Além disso, a definição dos Grundlagen limita a concepção de conjunto somente àqueles objetos que podem ser reunidos, como uma coleção totalizada, em nossa intuição ou pensamento. Não é necessário dizer que isto limita a classe dos conjuntos somente àquilo que nos é acessível ao intelecto. E saber o que nos é acessível ao intelecto, por si só, já representa uma acirrada e muitas vezes infrutífera disputa filosófica. Por outro lado, o conjunto vazio pode não ser contemplado por esta definição, já que para todo conjunto é pressuposta uma coleção de objetos definidos.

Há ainda, na definição de 1883, o uso explícito dos termos “pensamento” e “intuição”, o que, também, justificaria longas discussões.
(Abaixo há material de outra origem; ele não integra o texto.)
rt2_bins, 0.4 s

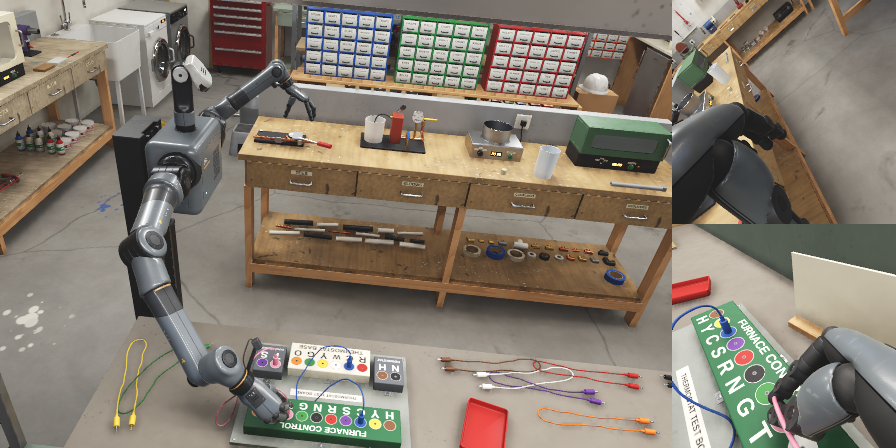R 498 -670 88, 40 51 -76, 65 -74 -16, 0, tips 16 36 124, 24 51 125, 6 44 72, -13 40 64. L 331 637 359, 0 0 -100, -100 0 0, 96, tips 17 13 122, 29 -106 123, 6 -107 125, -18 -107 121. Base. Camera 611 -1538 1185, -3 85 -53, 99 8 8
Não é de espantar que matemáticos e filósofos considerem a definição dos Grundlagen como problemática e fonte de polêmicas intermináveis.

Como se todas estas dificuldades ainda não fossem suficientes, ainda existe a polêmica em torno das antinomias, derivadas de uma leitura axiomatizada da concepção

naïve da teoria de conjuntos. Assim, para os críticos mais ácidos, e entre eles encontramos Kronecker e Poincaré, essa definição dos Grundlagen deixou de ser estéril para se tornar fértil em inconsistências39.

38 Ver Viero 1997, p.7-109 39

Para a obtenção de uma prova da inconsistência da teoria naïve a partir da perspectiva axiomática ver Viero 1997, p.51-52.